- OPBAS’s latest annual report confirms UK Professional Body Supervisors are performing at their highest effectiveness level since the oversight regime launched in 2018.
- Despite measurable progress, OPBAS warns that enforcement actions taken by PBSs lack sufficient deterrent force to compel consistent compliance with minimum AML standards.
- Professional services firms — including those in legal, accountancy, and tax advisory sectors — remain in scope and face heightened scrutiny under the findings.
What OPBAS Has Found
The Office for Professional Body Anti-Money Laundering Supervision (OPBAS), a specialist supervisory body housed within the Financial Conduct Authority (FCA), has published its latest annual assessment of the United Kingdom’s Professional Body Supervisors (PBSs) — the trade and membership organisations tasked with ensuring their member firms comply with the UK’s anti-money laundering framework. The report confirms a sustained upward trajectory in PBS performance since OPBAS was established under the Money Laundering, Terrorist Financing and Transfer of Funds (Information on the Payer) Regulations 2017, coming into force in January 2018. PBSs are broadly demonstrating stronger governance, more structured oversight programmes, and greater engagement with risk-based supervisory methodologies than in previous assessment cycles.
The Enforcement Gap: Progress Without Proportionate Consequence
However, the headline finding carries a significant caveat. OPBAS remains materially concerned that when PBSs do identify member firms falling below the minimum standards required under the UK’s AML regime, the sanctions and corrective measures deployed are frequently not sufficiently robust to act as a genuine deterrent. This creates a structural vulnerability: supervisors may be identifying problems more effectively than ever, yet the consequences for non-compliant firms remain too modest to drive behavioural change at scale. For professional services operators — law firms, accountants, insolvency practitioners, and tax advisers among them — this signals that regulatory expectations around enforcement are likely to intensify in forthcoming OPBAS review cycles.
“Anti-money laundering supervisors of professional services firms are more effective than at any time since 2018 — yet enforcement still lacks the teeth to deter firms from falling short of minimum standards.”
Who Is Directly Affected
The OPBAS framework applies to 22 Professional Body Supervisors across the legal and accountancy sectors in the United Kingdom, covering tens of thousands of regulated firms. Bodies such as the Law Society, Institute of Chartered Accountants in England and Wales (ICAEW), and the Association of Accounting Technicians (AAT) fall within scope. Each PBS is individually assessed against OPBAS’s supervisory standards, meaning firms that are members of weaker-performing PBSs carry indirect regulatory risk — their supervisory environment may offer less rigorous oversight, creating potential exposure in the event of an FCA-level review or enforcement escalation.

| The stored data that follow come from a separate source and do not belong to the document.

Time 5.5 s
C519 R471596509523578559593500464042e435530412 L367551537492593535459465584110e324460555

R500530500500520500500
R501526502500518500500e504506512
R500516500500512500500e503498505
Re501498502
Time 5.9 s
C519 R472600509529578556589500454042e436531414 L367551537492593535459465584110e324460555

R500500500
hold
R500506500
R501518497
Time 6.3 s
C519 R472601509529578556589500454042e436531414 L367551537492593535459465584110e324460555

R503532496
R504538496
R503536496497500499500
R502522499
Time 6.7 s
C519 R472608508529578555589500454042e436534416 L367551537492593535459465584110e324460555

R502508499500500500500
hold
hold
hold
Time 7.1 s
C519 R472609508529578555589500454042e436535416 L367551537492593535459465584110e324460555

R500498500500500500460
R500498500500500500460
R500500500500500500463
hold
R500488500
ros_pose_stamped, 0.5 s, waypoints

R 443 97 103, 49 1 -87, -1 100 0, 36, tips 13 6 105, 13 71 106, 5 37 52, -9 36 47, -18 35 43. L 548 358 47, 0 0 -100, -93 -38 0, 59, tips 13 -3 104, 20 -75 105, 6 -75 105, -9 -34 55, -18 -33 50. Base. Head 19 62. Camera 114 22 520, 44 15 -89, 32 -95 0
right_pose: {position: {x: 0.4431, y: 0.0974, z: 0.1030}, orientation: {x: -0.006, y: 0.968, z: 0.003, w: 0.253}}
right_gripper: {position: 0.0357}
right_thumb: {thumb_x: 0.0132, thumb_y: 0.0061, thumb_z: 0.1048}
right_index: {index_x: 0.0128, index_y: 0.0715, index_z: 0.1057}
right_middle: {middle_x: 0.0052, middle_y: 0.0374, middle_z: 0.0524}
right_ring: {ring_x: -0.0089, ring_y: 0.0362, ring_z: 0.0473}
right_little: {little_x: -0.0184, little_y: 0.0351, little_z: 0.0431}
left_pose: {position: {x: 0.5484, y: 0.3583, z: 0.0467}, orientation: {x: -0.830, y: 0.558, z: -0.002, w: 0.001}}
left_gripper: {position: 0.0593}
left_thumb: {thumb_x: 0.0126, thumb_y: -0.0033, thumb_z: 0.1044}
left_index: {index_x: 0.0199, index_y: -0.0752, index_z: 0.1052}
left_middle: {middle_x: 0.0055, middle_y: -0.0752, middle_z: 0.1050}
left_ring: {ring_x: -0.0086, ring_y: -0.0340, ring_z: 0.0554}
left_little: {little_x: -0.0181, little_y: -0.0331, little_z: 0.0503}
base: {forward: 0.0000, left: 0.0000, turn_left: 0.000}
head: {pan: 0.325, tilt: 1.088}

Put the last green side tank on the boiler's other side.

Why This Matters for Compliance Teams and Investors
For fintech operators, payment institutions, and financial services firms whose business models involve partnerships or client relationships with professional services providers — such as legal counsel or accountancy firms — the quality of AML supervision within those sectors is not an abstract concern. Weak enforcement in adjacent regulated sectors can create systemic gaps that ultimately expose counterparties. The FCA has consistently signalled that it views gatekeepers to the financial system, including lawyers and accountants, as critical nodes in the UK’s overall defence against illicit finance. OPBAS’s findings reinforce that the FCA will continue pressing PBSs to sharpen their enforcement posture ahead of the UK’s next Financial Action Task Force (FATF) mutual evaluation, expected in 2026.
What to Watch Next
OPBAS is expected to follow its published findings with direct engagement with underperforming PBSs, and in persistent cases, may exercise its own intervention powers — including the ability to recommend that a PBS loses its supervisory status. Firms operating under PBSs that have received negative OPBAS assessments should treat this report as an early signal to audit internal AML controls, refresh risk assessments, and ensure that training and suspicious activity reporting (SAR) procedures meet current FCA guidance standards without delay.
OPBAS’s finding that enforcement “lacks teeth” is a direct warning shot ahead of the UK’s 2026 FATF evaluation — a moment when the credibility of the entire supervisory architecture will be tested on the global stage. Professional services firms that treat their PBS’s AML requirements as a low-risk box-ticking exercise are misjudging the direction of regulatory travel. With the FCA holding escalation powers over PBSs themselves, the compliance pressure will only compound downward onto member firms in the next 12 to 18 months.